Let this be a wake up call to anyone who values the cleanliness of Huntsville’s waters: this past weekend, volunteers with Tennessee Riverkeeper and the Orion Amphitheater collected more than 1,700 pounds of trash from Pinhook Creek in Downtown Huntsville.
That’s a lot of trash, folks. And that was just one day of work…Read more
Tennessee Riverkeeper’s efforts
Eighteen volunteers representing Tennessee Riverkeeper and the Orion Amphitheater worked Saturday to remove aquatic litter and large debris from Pinhook Creek, and filled 44 bags of trash in just a day’s work.

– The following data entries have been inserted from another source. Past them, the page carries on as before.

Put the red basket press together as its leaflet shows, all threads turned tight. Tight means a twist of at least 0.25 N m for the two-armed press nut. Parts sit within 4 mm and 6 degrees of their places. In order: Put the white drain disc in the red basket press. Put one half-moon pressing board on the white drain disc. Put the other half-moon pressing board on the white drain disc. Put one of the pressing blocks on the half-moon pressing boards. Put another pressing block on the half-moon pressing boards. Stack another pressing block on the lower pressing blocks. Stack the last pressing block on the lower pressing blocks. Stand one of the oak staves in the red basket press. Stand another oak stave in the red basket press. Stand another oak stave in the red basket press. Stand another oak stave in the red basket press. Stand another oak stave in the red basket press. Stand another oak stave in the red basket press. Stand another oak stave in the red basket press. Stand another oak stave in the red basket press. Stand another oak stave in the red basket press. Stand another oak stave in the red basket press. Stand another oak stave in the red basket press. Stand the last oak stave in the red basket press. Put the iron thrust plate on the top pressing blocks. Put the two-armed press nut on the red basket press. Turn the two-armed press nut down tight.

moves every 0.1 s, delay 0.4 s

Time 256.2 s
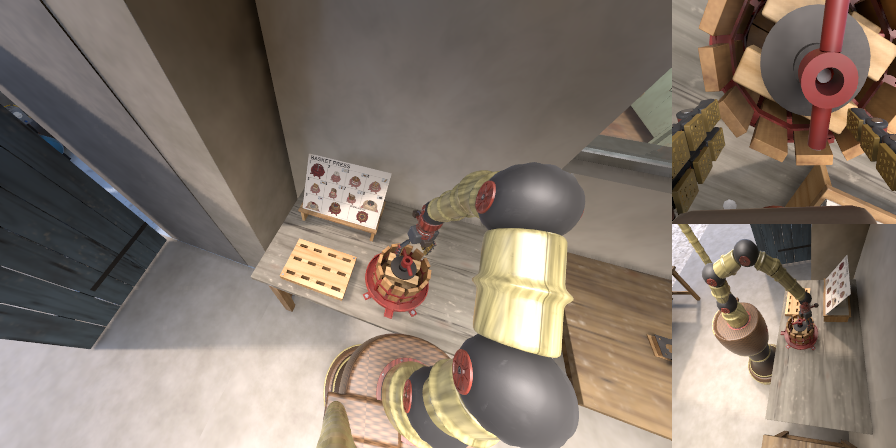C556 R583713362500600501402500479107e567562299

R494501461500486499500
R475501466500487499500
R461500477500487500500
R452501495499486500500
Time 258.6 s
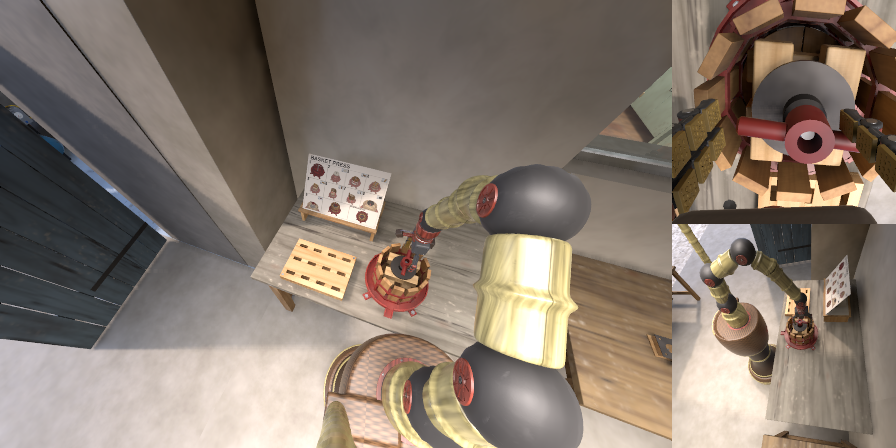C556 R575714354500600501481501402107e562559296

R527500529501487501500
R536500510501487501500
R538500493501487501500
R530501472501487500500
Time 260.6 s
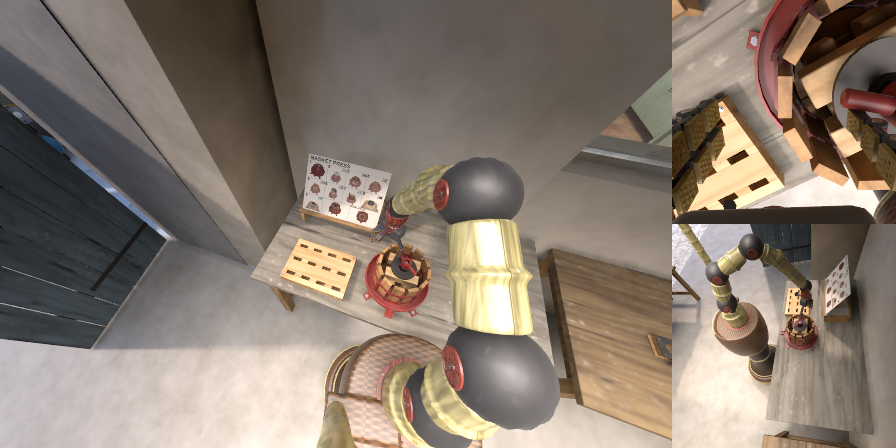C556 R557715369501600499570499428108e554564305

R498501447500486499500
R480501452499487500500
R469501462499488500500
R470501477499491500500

In addition to the trash filling dozens of bags, workers removed large debris including a shopping cart, plywood, tires, a car bumper and miscellaneous auto parts.

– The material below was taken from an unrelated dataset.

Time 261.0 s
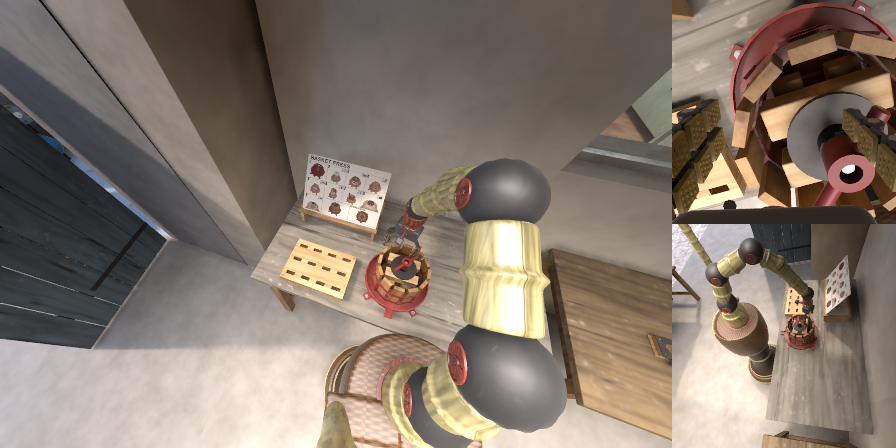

According to Tennessee Riverkeeper officials, most of the litter found was made from some form of plastic, the most common being polystyrene (styrofoam), polyethylene (plastic bottles and shopping bags) and polypropylene (straws).
“Plastic pollution is a local and global issue. Scientific studies have confirmed that microplastics and chemicals related to the plastic industry are found in humans and wildlife. These cleanups are a great short term solution, but we need bigger solutions that prevent this problem from getting worse, such as The Orion Ampitheater’s reusable cup program.”David Whiteside, founder of Tennessee Riverkeeper
Plastics are a real problem
In 2019, Tennessee Riverkeeper launched a microplastics campaign to remove plastic and other litter from waterways, while educating the public about this pollution threat.
“Scientists working with National Geographic documented that the Tennessee River is polluted by as many as 16,000 to 18,000 microplastic particles per cubic meter. This pollution occurs when larger plastics breakdown over time. Experts think that they can last for hundreds of years, and toxicity can ‘biomagnify’ as microplastics build up in the food chain.”David Whiteside, founder of Tennessee Riverkeeper
The Tennessee River and its tributaries around Huntsville, like Pinhook Creek, are often collection zones for litter. Litter that flies out of garbage trucks or gets thrown out on streets will frequently flow into creeks and rivers after rain events via drainage systems. This garbage negatively impacts water quality and is much more than just a visible eyesore.
Whiteside said preventing plastics from entering waterways is an obvious solution and it is “easier to remove garbage from the shorelines and shallow water of creeks and rivers.”
Cleanups organized by Tennessee Riverkeeper have prevented more than 50,000 pounds of litter from entering our waterways.